Приехавший к нему с утра старший теперь следователь уже из Генеральной прокуратуры показал удостоверение, и майор понял, почему трясло его собственного начальника. Ну конечно, когда генералы уже расследуют! Все, казалось бы, понимая, Новохатко недоумевал, зачем Фролову понадобились характеристики на Сафиева и Мутенкова? Какое они-то имеют к делу отношение? Но приказано молчать, вот он и молчит. А «важняк» из Генеральной сразу с них и начал разговор…
Александр Борисович, прибывший в Новокосино, в штаб отдельного батальона ДПС, в сопровождении Агеева и Голованова, видел растерянность командира и то, что он, в свою очередь, до сих пор ни черта не понимал. Жульничает или в самом деле не понимает? С виду мужик вроде симпатичный даже жаль будет, если окажется таким же подонком, как его «отдельные» подчиненные.

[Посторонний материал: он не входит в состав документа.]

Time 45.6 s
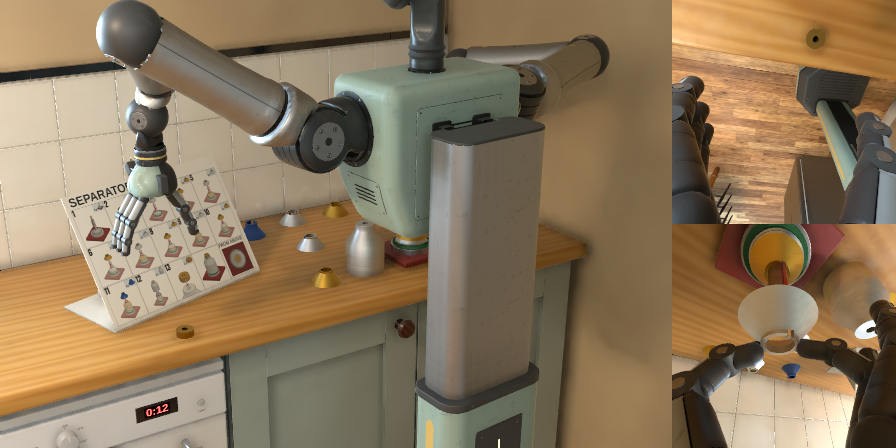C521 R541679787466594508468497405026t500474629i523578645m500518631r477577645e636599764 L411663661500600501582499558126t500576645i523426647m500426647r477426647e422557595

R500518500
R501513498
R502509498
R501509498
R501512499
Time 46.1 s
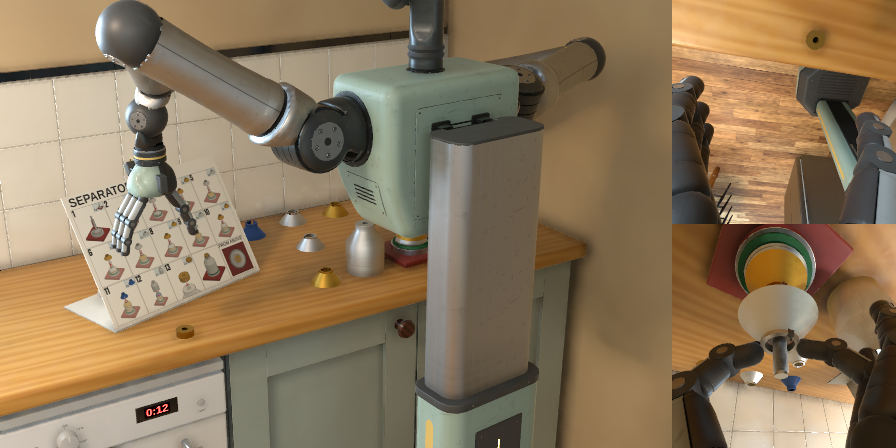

Уже само предположение о том, что находящиеся в отпусках молодые сержанты могли быть задействованы в каких-то криминальных разборках — и это тоже увидел Турецкий, — приводило командира в неподдельное отчаяние. Можно подумать, что он раньше ни с чем подобным не сталкивался! Играет наверняка, думал Александр Борисович, за собственную задницу боится. Сколько ему лет? Наверное, под сорок уже, а до сих пор в майорах бегает. Надо бы заглянуть потом в его личное дело… Но это просто к слову, как говорится… Хотя в принципе именно из таких вот мелких, казалось бы, фактиков, частностей и выстраивается в конечном счете понятная, все объясняющая картина.
И Турецкий, не желая становиться невольным соучастником дурного спектакля, если таковой сейчас разыгрывался перед ним, выложил на стол несколько фотографий, где были запечатлены сержанты в своих действиях на дороге. А на одном из снимков были отчетливо видны их офицерские звездочки. Да, факт налицо!
На закономерный вопрос, где они в настоящее время могут находиться, майор неуверенно развел руками. Снимок с «капитаном» Сафиевым его явно подкосил. Потом Новохатко взял себя в руки, сосредоточился, снова стал отцом-командиром и, нахмурившись, доложил Турецкому, что готов немедленно проехать по адресам их проживания лично. Александр Борисович понимал, что в этой акции может таиться опасность, что сержанты, узнав о приезде нового следователя, и теперь уже по их душу, просто смоются куда-нибудь, пока история сама по себе не забудется. Или же, предупрежденные заранее, станут врать и изворачиваться, сочиняя фантастические истории с новыми привидениями. И он предложил проехать вместе, в его машине. А во второй, на всякий непредвиденный случай, их будут сопровождать его помощники.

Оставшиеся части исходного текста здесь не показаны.